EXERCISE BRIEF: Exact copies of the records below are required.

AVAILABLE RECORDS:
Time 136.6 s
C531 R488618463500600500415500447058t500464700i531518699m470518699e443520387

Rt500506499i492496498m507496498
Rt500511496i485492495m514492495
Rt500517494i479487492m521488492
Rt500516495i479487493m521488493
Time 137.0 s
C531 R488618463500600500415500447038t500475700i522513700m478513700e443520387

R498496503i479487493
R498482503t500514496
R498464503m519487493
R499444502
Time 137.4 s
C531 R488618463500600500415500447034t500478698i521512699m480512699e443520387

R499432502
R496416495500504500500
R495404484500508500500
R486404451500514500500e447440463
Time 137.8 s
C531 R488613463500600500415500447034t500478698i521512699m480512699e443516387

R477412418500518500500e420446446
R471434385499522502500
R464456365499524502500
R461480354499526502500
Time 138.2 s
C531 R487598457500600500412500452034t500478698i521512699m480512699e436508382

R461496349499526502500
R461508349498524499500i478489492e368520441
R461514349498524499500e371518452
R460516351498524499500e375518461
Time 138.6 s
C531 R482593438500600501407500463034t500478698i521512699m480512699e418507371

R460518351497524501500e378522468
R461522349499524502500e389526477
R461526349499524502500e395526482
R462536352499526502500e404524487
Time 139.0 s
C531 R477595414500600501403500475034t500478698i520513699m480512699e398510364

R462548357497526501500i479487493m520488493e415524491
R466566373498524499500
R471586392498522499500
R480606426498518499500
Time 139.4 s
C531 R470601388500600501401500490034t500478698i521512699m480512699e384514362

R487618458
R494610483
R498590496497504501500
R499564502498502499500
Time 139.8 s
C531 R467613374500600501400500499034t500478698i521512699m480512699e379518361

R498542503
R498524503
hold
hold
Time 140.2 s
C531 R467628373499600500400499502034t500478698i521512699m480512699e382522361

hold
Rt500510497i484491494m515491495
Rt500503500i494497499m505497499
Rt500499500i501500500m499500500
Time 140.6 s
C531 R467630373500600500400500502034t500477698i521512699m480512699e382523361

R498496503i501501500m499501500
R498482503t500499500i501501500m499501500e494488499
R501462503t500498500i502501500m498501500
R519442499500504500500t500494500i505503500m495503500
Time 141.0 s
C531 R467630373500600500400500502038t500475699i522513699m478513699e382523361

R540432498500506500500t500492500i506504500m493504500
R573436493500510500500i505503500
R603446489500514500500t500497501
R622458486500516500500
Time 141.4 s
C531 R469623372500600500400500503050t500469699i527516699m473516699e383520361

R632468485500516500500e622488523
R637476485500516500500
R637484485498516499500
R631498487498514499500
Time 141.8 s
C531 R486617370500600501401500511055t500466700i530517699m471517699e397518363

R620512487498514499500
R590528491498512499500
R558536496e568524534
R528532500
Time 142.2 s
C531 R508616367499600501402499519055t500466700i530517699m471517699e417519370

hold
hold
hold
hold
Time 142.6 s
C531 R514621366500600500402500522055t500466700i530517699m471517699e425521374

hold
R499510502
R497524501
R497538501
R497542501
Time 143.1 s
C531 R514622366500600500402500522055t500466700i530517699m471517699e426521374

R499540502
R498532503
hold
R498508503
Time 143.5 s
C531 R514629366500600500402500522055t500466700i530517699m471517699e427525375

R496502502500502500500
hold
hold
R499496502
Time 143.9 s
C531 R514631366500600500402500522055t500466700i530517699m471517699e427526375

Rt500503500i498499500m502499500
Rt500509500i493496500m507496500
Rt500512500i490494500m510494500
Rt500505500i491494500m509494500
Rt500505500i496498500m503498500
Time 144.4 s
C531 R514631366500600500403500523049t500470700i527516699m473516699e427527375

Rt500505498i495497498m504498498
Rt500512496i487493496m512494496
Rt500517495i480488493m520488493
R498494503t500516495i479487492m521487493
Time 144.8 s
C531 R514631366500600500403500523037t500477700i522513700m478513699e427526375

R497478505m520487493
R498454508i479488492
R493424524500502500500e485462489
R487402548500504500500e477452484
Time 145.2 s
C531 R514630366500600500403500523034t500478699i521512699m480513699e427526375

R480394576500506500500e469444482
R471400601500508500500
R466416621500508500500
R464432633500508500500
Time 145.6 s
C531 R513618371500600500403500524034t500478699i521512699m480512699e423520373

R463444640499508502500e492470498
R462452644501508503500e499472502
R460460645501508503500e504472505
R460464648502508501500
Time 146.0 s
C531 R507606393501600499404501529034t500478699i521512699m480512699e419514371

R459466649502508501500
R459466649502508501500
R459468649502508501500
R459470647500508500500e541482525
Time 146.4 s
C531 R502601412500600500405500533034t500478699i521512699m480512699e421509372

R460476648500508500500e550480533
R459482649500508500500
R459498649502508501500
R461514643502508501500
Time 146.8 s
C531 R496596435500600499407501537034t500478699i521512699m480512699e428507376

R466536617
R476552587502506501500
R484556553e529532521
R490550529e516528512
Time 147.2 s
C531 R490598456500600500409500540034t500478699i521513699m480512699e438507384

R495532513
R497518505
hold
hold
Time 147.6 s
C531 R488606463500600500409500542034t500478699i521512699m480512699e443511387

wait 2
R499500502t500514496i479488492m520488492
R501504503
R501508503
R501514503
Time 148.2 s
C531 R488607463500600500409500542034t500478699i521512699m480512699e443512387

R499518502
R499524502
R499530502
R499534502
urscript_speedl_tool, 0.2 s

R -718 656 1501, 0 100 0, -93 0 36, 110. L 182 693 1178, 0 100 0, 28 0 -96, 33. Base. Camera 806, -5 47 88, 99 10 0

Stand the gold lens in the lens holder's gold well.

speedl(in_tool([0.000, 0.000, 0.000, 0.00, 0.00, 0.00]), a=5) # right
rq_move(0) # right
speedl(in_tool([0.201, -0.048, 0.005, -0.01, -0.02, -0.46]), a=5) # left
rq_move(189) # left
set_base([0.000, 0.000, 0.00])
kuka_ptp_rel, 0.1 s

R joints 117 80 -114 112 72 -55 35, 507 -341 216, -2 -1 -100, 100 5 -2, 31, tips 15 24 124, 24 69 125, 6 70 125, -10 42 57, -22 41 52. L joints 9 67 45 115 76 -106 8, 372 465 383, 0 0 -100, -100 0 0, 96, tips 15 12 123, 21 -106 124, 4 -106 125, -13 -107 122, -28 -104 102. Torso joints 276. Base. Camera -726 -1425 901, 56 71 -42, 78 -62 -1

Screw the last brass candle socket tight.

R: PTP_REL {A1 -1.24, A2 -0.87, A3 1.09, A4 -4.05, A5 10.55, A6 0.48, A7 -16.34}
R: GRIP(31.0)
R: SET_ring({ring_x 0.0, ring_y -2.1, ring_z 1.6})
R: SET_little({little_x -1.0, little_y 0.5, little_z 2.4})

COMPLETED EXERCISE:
Time 136.6 s
C531 R488618463500600500415500447058t500464700i531518699m470518699e443520387

Rt500506499i492496498m507496498
Rt500511496i485492495m514492495
Rt500517494i479487492m521488492
Rt500516495i479487493m521488493
Time 137.0 s
C531 R488618463500600500415500447038t500475700i522513700m478513700e443520387

R498496503i479487493
R498482503t500514496
R498464503m519487493
R499444502
Time 137.4 s
C531 R488618463500600500415500447034t500478698i521512699m480512699e443520387

R499432502
R496416495500504500500
R495404484500508500500
R486404451500514500500e447440463
Time 137.8 s
C531 R488613463500600500415500447034t500478698i521512699m480512699e443516387

R477412418500518500500e420446446
R471434385499522502500
R464456365499524502500
R461480354499526502500
Time 138.2 s
C531 R487598457500600500412500452034t500478698i521512699m480512699e436508382

R461496349499526502500
R461508349498524499500i478489492e368520441
R461514349498524499500e371518452
R460516351498524499500e375518461
Time 138.6 s
C531 R482593438500600501407500463034t500478698i521512699m480512699e418507371

R460518351497524501500e378522468
R461522349499524502500e389526477
R461526349499524502500e395526482
R462536352499526502500e404524487
Time 139.0 s
C531 R477595414500600501403500475034t500478698i520513699m480512699e398510364

R462548357497526501500i479487493m520488493e415524491
R466566373498524499500
R471586392498522499500
R480606426498518499500
Time 139.4 s
C531 R470601388500600501401500490034t500478698i521512699m480512699e384514362

R487618458
R494610483
R498590496497504501500
R499564502498502499500
Time 139.8 s
C531 R467613374500600501400500499034t500478698i521512699m480512699e379518361

R498542503
R498524503
hold
hold
Time 140.2 s
C531 R467628373499600500400499502034t500478698i521512699m480512699e382522361

hold
Rt500510497i484491494m515491495
Rt500503500i494497499m505497499
Rt500499500i501500500m499500500
Time 140.6 s
C531 R467630373500600500400500502034t500477698i521512699m480512699e382523361

R498496503i501501500m499501500
R498482503t500499500i501501500m499501500e494488499
R501462503t500498500i502501500m498501500
R519442499500504500500t500494500i505503500m495503500
Time 141.0 s
C531 R467630373500600500400500502038t500475699i522513699m478513699e382523361

R540432498500506500500t500492500i506504500m493504500
R573436493500510500500i505503500
R603446489500514500500t500497501
R622458486500516500500
Time 141.4 s
C531 R469623372500600500400500503050t500469699i527516699m473516699e383520361

R632468485500516500500e622488523
R637476485500516500500
R637484485498516499500
R631498487498514499500
Time 141.8 s
C531 R486617370500600501401500511055t500466700i530517699m471517699e397518363

R620512487498514499500
R590528491498512499500
R558536496e568524534
R528532500
Time 142.2 s
C531 R508616367499600501402499519055t500466700i530517699m471517699e417519370

hold
hold
hold
hold
Time 142.6 s
C531 R514621366500600500402500522055t500466700i530517699m471517699e425521374

hold
R499510502
R497524501
R497538501
R497542501
Time 143.1 s
C531 R514622366500600500402500522055t500466700i530517699m471517699e426521374

R499540502
R498532503
hold
R498508503
Time 143.5 s
C531 R514629366500600500402500522055t500466700i530517699m471517699e427525375

R496502502500502500500
hold
hold
R499496502
Time 143.9 s
C531 R514631366500600500402500522055t500466700i530517699m471517699e427526375

Rt500503500i498499500m502499500
Rt500509500i493496500m507496500
Rt500512500i490494500m510494500
Rt500505500i491494500m509494500
Rt500505500i496498500m503498500
Time 144.4 s
C531 R514631366500600500403500523049t500470700i527516699m473516699e427527375

Rt500505498i495497498m504498498
Rt500512496i487493496m512494496
Rt500517495i480488493m520488493
R498494503t500516495i479487492m521487493
Time 144.8 s
C531 R514631366500600500403500523037t500477700i522513700m478513699e427526375

R497478505m520487493
R498454508i479488492
R493424524500502500500e485462489
R487402548500504500500e477452484
Time 145.2 s
C531 R514630366500600500403500523034t500478699i521512699m480513699e427526375

R480394576500506500500e469444482
R471400601500508500500
R466416621500508500500
R464432633500508500500
Time 145.6 s
C531 R513618371500600500403500524034t500478699i521512699m480512699e423520373

R463444640499508502500e492470498
R462452644501508503500e499472502
R460460645501508503500e504472505
R460464648502508501500
Time 146.0 s
C531 R507606393501600499404501529034t500478699i521512699m480512699e419514371

R459466649502508501500
R459466649502508501500
R459468649502508501500
R459470647500508500500e541482525
Time 146.4 s
C531 R502601412500600500405500533034t500478699i521512699m480512699e421509372

R460476648500508500500e550480533
R459482649500508500500
R459498649502508501500
R461514643502508501500
Time 146.8 s
C531 R496596435500600499407501537034t500478699i521512699m480512699e428507376

R466536617
R476552587502506501500
R484556553e529532521
R490550529e516528512
Time 147.2 s
C531 R490598456500600500409500540034t500478699i521513699m480512699e438507384

R495532513
R497518505
hold
hold
Time 147.6 s
C531 R488606463500600500409500542034t500478699i521512699m480512699e443511387

wait 2
R499500502t500514496i479488492m520488492
R501504503
R501508503
R501514503
Time 148.2 s
C531 R488607463500600500409500542034t500478699i521512699m480512699e443512387

R499518502
R499524502
R499530502
R499534502
urscript_speedl_tool, 0.2 s

R -718 656 1501, 0 100 0, -93 0 36, 110. L 182 693 1178, 0 100 0, 28 0 -96, 33. Base. Camera 806, -5 47 88, 99 10 0

Stand the gold lens in the lens holder's gold well.

speedl(in_tool([0.000, 0.000, 0.000, 0.00, 0.00, 0.00]), a=5) # right
rq_move(0) # right
speedl(in_tool([0.201, -0.048, 0.005, -0.01, -0.02, -0.46]), a=5) # left
rq_move(189) # left
set_base([0.000, 0.000, 0.00])
kuka_ptp_rel, 0.1 s

R joints 117 80 -114 112 72 -55 35, 507 -341 216, -2 -1 -100, 100 5 -2, 31, tips 15 24 124, 24 69 125, 6 70 125, -10 42 57, -22 41 52. L joints 9 67 45 115 76 -106 8, 372 465 383, 0 0 -100, -100 0 0, 96, tips 15 12 123, 21 -106 124, 4 -106 125, -13 -107 122, -28 -104 102. Torso joints 276. Base. Camera -726 -1425 901, 56 71 -42, 78 -62 -1

Screw the last brass candle socket tight.

R: PTP_REL {A1 -1.24, A2 -0.87, A3 1.09, A4 -4.05, A5 10.55, A6 0.48, A7 -16.34}
R: GRIP(31.0)
R: SET_ring({ring_x 0.0, ring_y -2.1, ring_z 1.6})
R: SET_little({little_x -1.0, little_y 0.5, little_z 2.4})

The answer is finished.